Not so coincidentally, the federal government has lots of employees around the world. The Federal Employee Health Benefits Program that insures them does not require people to come back to the U.S. for their health care needs. How silly that would be, right? It does operate an extensive program of overseas health insurance that somehow has managed to include things like networks of foreign health care providers, mail order pharmacies for drugs, and the like.
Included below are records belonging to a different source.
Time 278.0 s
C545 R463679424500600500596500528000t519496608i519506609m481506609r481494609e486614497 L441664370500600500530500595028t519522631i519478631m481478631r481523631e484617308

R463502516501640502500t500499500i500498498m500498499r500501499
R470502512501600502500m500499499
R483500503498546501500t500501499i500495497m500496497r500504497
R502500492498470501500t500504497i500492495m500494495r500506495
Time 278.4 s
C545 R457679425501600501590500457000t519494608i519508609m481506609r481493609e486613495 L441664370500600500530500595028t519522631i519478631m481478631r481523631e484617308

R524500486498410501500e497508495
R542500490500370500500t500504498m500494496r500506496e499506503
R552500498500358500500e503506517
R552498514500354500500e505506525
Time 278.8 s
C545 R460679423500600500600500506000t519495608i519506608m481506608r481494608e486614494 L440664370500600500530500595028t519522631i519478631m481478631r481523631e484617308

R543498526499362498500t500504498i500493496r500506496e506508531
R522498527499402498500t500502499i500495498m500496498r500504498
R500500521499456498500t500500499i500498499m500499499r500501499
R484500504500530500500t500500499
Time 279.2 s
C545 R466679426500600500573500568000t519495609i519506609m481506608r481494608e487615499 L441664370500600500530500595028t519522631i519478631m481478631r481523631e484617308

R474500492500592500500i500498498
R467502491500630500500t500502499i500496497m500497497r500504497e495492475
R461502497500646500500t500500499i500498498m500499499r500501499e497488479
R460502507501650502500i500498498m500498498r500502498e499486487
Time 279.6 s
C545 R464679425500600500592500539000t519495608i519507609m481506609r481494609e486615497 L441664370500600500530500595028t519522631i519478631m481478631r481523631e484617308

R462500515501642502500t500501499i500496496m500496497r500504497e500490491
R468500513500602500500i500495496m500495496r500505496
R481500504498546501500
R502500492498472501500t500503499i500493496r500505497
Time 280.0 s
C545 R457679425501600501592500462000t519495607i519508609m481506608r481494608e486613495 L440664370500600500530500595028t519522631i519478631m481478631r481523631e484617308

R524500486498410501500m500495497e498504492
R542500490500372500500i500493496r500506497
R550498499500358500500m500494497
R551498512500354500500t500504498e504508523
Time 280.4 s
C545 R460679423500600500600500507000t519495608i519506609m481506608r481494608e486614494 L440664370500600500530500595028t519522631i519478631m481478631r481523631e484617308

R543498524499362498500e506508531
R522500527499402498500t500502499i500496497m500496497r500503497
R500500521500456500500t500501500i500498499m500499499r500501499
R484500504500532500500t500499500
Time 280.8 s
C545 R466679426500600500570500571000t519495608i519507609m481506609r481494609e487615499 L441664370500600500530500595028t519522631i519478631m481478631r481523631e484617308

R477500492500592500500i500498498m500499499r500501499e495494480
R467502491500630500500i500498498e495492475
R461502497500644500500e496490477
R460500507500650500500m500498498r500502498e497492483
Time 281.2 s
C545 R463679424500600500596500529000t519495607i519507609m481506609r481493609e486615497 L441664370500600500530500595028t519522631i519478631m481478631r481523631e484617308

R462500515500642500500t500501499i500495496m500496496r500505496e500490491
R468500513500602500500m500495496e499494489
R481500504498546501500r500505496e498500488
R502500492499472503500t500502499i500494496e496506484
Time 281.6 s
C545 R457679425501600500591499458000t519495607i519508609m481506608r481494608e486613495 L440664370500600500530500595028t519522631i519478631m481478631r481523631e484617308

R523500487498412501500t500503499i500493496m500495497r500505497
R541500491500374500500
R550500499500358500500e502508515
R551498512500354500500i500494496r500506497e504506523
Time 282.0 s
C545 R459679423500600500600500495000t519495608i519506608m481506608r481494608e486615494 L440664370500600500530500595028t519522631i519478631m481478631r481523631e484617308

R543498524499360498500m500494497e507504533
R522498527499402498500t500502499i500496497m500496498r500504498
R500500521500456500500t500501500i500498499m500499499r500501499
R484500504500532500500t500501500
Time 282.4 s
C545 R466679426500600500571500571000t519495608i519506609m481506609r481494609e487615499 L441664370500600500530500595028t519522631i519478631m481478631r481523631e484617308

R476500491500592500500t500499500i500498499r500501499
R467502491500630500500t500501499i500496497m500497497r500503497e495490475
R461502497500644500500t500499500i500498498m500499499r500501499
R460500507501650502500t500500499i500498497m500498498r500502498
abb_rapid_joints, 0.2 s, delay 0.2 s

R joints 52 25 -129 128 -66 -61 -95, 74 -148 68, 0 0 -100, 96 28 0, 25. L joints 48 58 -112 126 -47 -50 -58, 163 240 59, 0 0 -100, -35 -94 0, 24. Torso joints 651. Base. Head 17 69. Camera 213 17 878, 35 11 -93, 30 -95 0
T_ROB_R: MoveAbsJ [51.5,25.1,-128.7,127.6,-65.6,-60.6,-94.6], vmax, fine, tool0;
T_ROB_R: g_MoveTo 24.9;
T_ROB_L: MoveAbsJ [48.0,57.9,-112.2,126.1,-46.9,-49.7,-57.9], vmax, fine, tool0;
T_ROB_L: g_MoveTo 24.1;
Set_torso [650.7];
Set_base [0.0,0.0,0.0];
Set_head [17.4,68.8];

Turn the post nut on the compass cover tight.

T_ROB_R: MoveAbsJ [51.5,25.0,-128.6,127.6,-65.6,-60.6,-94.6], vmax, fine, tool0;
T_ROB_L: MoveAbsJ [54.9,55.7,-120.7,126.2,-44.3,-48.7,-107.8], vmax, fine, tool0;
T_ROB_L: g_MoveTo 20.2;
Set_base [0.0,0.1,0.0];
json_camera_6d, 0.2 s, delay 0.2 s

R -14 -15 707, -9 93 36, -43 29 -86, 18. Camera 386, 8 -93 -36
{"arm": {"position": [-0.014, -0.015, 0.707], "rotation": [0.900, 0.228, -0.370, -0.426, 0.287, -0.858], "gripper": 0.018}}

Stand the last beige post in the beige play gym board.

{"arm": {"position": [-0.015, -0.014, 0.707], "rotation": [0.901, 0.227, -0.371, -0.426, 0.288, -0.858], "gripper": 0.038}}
In the meantime, there is some private insurance help for foreign health care needs. Read the next two questions:

Dan – Pa.: I will turn 65 this year and will enroll in Medicare as well as take out a Medicare supplement plan. I intend to keep working for the foreseeable future. My work involves a fair amount of international travel, and I have an emergency medical evacuation service. However, I wonder what I will need to do to be insured for any urgent or emergency medical expenses while I am outside the U.S. Are there supplement plans that cover medical expenses outside the U.S.? If not, what other options are there (short of traditional medical insurance)?

Karl — France: I will be 65 in not too many years. I have a second home in Nice, France. I know that Medicare doesn’t cover treatment in France. What must I do to be able to spend time there while having medical coverage? Do I have to buy a temporary private policy?

MORE FROM THE MEDICARE MAVEN

Can expats take their Medicare abroad?

Phil Moeller: Six Medicare supplement coverage plans, also called Medigap plans, offer emergency coverage for foreign travel. But the benefits are modest, according to SHIP: 80 percent of Medicare-eligible expenses with a $250 annual deductible. Beyond this, you may need to seek non-Medicare insurance including — depending on how much time you spend outside the U.S. — a policy issued by an insurer in a specific foreign country. And there are health care options in travel insurance policies for shorter trips.


Monica — Ind.: I’ve just relocated to Bloomington, Indiana, from Dublin, Ireland. I was not eligible for a Part D drug plan while in Dublin. As soon as I returned, I applied for Part D. Now they want to charge a penalty, but since I was not living in the United States, when I would otherwise have been eligible, I was not eligible. Do you know how I can avoid the penalty?

Phil Moeller: Did I mention that the way Medicare interacts with the health care needs of people in other nations is in need of a bypass operation? Oh, well. I think your relocation qualifies as a life-changing event that should entitle you to a special enrollment period and exempt you from this kind of penalty. But my opinion counts for naught here. Try getting in touch with the Indiana SHIP office and see if they can help. And please let me know if the forces of logic prevail here and give you the relief you so clearly merit.